What does history tell us about the overall efficacy of single-drug regimens?

In the late 1940s and early 1950s, ALL was universally and rapidly fatal. The first single-agent trials were able to induce remarkable results with impressive complete remission rates of up to 60%. Nevertheless, remissions were short lived, lasting only 6 to 9 months, despite continued therapy with the agent. Today, outside of a few molecularly targeted agents like the ABL1 tyrosine kinase inhibitors (TKIs) in chronic myeloid leukemia (CML) or a TRK/ROS/ALK or RET inhibitor before surgery in a few low-grade malignancies like infantile fibrosarcoma, it is understood that curative therapy requires combination chemotherapy. In patients with refractory disease and no curative options, single agent trials are still used in early drug development to determine the safety profile, dose, and single agent anticancer activity across tumor types.

4

What is the rationale behind the use of combination chemotherapy?

The rationale behind combination chemotherapy is twofold.

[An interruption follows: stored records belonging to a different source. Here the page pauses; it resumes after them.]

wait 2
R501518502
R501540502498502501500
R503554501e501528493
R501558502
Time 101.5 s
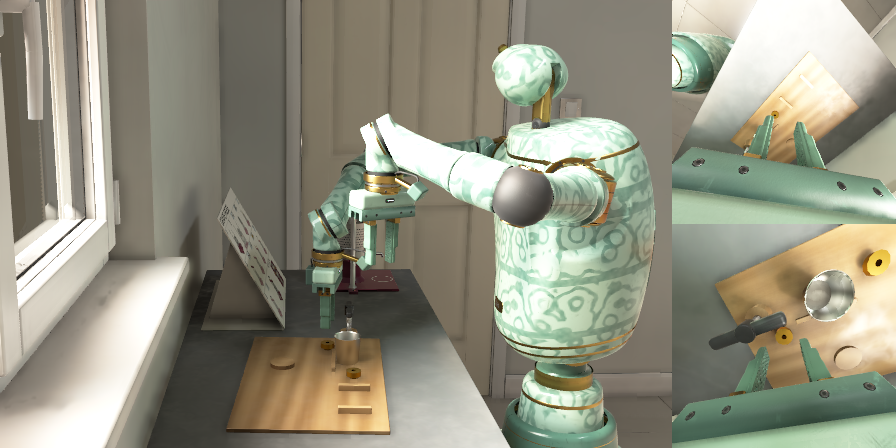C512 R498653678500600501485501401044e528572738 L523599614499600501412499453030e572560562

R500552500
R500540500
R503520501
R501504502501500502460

First, combination chemotherapy may be used to overcome inherent tumor resistance to a particular single agent. Because it is neither feasible nor scientifically valid to test each individual tumor against a panel of cytotoxic agents, the concept is to treat with a combination of the most active agents for a given histologic diagnosis to increase the likelihood that any individual tumor will respond.

Second, combination chemotherapy may be used to prevent acquired resistance in an initially sensitive tumor. The assumption is that large, heterogeneous tumors harbor small populations of cells that are either naturally resistant or have undergone de novo mutation to acquire resistance. Single-agent therapy places selective positive pressure on these populations, whereas concurrent administration of other active drugs with different mechanisms of action may allow for independent cell killing.

5

What constitutes the ideal combination of agents for the treatment of a given neoplastic disease?

The ideal combination of agents includes the following:

• Drugs that are the most active in the disease

• Drugs that have different, nonantagonistic, and preferably additive or synergistic mechanisms of action

• Drugs that are non–cross-resistant (i.e., are subject to different mechanisms of resistance)

• Drugs that have nonoverlapping toxicities so that each can be delivered at the dose and schedule that optimizes efficacy

6

Define dose intensity

The concentration of a drug given over a specified time is dose intensity. Many chemotherapeutic agents have a very steep dose-response curve, and even small escalations in dose can have a profound effect on tumor cell kill. This is especially true of drugs that are not cell cycle dependent, particularly the alkylating agents, for which it has been shown that a twofold increase in the dose of cyclophosphamide can increase therapeutic efficacy up to 10-fold. Increased dose intensity can also be achieved by decreasing the time interval between cycles. Numerous clinical studies have demonstrated that patients who receive greater dose intensity have superior response rates and disease-free survival. Nevertheless, these gains must always be balanced against morbidity and mortality from drug toxicity.